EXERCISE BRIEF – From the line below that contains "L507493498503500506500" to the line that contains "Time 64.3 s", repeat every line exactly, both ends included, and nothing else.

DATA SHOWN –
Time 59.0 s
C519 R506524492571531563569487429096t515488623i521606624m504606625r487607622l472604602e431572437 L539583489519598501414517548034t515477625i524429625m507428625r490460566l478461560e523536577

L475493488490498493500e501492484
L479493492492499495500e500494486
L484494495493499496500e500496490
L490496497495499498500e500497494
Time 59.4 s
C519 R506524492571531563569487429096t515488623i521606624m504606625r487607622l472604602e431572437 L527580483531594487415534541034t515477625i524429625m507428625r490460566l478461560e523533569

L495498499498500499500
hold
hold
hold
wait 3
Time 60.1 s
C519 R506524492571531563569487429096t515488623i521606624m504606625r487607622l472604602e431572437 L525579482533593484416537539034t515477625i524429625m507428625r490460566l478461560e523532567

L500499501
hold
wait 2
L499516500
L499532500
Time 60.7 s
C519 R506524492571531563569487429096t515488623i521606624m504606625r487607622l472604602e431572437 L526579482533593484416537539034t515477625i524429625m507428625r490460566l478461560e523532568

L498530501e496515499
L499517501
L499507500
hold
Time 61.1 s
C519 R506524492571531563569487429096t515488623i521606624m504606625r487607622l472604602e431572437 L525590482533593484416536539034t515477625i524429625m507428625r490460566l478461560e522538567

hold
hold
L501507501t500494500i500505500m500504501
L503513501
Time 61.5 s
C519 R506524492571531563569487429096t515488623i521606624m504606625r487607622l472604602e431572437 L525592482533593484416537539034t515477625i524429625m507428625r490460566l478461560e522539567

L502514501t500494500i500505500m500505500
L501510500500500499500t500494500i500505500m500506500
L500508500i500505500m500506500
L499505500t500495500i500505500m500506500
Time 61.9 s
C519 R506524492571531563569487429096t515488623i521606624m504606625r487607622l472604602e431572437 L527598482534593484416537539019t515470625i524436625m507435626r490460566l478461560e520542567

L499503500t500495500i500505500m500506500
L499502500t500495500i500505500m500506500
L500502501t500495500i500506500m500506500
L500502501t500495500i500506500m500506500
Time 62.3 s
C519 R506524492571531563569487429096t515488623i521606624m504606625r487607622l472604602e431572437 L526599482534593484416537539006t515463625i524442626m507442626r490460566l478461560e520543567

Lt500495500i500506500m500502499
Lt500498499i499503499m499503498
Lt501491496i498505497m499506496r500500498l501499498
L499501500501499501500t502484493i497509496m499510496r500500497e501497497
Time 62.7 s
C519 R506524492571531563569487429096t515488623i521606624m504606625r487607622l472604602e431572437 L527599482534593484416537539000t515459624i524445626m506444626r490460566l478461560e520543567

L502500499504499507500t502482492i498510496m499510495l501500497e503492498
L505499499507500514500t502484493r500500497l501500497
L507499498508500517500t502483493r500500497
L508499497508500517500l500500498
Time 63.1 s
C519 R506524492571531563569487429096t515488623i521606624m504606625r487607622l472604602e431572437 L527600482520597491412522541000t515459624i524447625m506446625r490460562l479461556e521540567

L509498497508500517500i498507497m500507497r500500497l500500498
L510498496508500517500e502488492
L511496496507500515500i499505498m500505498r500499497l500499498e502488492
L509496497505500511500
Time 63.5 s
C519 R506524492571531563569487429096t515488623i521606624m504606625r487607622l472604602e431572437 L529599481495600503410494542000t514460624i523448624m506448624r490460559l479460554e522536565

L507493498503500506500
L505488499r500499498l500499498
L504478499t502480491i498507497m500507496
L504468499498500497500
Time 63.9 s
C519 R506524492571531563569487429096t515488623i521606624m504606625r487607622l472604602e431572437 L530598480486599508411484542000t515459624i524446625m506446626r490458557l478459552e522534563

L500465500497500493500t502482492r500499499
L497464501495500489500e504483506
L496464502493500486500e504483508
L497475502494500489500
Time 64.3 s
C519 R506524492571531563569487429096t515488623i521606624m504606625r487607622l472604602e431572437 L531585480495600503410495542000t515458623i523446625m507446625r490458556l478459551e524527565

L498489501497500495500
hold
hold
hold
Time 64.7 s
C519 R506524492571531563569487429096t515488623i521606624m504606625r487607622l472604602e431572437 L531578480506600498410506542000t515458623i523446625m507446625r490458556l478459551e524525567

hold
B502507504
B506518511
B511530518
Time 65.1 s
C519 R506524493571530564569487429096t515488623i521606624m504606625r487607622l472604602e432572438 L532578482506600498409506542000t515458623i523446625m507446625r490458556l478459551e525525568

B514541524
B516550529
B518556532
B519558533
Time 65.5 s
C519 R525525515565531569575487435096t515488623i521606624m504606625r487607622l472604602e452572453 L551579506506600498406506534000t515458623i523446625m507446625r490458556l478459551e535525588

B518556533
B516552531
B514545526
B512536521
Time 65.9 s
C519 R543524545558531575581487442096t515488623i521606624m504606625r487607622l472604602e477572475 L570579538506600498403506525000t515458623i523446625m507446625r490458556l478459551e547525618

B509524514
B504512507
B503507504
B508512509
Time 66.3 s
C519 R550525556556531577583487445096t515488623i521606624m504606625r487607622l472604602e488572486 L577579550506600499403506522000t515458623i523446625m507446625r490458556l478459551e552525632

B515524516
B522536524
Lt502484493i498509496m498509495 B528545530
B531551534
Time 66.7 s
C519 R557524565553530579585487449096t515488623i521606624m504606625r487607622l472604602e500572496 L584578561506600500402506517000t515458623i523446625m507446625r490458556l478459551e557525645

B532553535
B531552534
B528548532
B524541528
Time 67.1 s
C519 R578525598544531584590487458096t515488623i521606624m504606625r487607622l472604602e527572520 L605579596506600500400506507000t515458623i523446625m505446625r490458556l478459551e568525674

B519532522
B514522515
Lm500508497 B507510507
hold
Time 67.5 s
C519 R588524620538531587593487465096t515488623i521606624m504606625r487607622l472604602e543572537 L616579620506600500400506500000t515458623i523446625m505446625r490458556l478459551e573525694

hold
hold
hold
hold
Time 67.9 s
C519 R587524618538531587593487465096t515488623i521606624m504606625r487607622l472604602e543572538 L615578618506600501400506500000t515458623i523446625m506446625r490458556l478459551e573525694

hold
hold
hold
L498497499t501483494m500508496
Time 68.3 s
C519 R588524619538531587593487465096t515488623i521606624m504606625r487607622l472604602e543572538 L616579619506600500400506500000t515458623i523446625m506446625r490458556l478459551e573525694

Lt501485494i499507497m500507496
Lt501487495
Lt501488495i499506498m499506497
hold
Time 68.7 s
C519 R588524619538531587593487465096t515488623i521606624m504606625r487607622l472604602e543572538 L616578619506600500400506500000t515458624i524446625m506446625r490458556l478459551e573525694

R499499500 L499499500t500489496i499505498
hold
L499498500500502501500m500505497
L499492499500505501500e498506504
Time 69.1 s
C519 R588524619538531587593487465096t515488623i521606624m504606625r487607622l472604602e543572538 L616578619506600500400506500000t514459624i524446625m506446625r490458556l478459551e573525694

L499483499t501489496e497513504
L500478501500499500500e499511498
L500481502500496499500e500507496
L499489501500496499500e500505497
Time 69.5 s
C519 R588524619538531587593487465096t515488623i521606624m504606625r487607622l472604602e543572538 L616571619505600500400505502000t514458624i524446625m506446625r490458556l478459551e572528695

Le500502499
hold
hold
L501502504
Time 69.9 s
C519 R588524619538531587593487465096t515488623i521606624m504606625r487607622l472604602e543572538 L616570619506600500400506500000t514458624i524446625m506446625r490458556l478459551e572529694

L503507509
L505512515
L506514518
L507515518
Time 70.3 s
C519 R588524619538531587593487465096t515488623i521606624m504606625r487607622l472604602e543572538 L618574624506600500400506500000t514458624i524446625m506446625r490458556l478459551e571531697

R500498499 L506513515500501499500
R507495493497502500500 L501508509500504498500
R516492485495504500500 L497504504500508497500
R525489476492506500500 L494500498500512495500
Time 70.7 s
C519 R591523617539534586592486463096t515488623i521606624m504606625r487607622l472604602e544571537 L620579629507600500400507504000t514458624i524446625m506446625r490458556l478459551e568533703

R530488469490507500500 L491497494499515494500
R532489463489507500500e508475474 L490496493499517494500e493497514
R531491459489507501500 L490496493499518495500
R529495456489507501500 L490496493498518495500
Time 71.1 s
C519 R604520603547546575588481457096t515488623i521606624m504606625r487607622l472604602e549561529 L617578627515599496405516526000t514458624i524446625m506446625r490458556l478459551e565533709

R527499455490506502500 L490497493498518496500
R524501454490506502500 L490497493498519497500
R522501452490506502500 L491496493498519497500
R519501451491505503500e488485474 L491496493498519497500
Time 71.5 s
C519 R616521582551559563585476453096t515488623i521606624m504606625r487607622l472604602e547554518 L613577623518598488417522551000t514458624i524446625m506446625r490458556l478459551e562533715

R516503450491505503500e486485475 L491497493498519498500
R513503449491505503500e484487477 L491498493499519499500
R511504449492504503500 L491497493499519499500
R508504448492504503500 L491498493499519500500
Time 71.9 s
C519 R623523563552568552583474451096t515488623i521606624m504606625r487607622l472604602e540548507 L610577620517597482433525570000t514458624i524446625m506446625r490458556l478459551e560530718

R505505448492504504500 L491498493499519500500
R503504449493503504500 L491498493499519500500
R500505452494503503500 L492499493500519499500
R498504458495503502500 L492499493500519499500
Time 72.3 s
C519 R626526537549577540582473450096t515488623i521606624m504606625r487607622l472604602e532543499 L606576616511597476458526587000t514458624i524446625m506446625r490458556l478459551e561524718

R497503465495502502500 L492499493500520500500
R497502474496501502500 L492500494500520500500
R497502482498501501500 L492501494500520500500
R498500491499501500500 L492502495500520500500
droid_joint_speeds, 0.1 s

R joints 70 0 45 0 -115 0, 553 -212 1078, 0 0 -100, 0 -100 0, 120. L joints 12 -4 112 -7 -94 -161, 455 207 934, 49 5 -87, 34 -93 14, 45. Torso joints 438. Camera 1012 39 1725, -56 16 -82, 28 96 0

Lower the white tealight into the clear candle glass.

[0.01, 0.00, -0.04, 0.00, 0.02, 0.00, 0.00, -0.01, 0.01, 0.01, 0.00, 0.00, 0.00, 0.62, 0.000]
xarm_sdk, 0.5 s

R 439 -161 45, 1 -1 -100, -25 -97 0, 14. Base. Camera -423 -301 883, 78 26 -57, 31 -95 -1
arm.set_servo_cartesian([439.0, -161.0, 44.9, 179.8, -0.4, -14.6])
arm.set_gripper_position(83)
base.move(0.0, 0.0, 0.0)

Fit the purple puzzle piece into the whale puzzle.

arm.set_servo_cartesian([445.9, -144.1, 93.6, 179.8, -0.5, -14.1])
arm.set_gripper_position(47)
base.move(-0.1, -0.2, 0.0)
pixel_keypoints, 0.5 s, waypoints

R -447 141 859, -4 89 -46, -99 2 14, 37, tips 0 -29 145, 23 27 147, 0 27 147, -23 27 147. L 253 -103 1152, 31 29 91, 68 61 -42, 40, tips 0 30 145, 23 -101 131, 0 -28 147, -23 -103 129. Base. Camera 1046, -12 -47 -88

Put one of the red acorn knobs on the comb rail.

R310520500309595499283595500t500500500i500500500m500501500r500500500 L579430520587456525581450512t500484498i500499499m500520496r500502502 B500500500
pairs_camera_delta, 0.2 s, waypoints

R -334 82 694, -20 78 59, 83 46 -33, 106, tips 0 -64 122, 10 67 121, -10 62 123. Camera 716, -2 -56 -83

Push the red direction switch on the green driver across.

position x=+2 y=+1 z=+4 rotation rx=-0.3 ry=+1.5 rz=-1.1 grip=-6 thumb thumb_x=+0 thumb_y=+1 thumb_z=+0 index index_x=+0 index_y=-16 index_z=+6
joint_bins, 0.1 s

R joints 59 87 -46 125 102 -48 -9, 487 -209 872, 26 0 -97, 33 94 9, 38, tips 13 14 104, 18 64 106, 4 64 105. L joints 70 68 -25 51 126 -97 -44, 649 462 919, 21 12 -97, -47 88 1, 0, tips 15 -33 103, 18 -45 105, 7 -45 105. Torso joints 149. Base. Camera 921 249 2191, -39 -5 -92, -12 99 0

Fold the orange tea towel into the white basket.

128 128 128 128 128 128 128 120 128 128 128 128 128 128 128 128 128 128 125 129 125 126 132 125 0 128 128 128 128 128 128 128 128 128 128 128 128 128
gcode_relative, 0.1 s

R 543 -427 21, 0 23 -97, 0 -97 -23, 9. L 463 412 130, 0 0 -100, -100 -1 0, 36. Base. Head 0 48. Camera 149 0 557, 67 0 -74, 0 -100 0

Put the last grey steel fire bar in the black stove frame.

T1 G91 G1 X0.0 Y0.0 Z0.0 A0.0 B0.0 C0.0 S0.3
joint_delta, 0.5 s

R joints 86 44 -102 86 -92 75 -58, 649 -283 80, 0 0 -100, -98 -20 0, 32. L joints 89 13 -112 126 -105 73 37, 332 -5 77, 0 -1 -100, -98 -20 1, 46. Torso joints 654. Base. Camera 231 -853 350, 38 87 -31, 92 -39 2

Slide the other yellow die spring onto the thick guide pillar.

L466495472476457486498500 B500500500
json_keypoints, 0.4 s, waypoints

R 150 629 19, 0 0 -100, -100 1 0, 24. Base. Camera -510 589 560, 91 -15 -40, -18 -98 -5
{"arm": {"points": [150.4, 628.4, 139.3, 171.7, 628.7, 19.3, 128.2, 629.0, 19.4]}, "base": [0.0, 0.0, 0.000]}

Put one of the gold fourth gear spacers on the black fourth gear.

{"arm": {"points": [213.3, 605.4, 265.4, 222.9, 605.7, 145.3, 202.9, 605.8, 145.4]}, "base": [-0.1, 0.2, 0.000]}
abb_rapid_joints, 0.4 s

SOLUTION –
L507493498503500506500
L505488499r500499498l500499498
L504478499t502480491i498507497m500507496
L504468499498500497500
Time 63.9 s
C519 R506524492571531563569487429096t515488623i521606624m504606625r487607622l472604602e431572437 L530598480486599508411484542000t515459624i524446625m506446626r490458557l478459552e522534563

L500465500497500493500t502482492r500499499
L497464501495500489500e504483506
L496464502493500486500e504483508
L497475502494500489500
Time 64.3 s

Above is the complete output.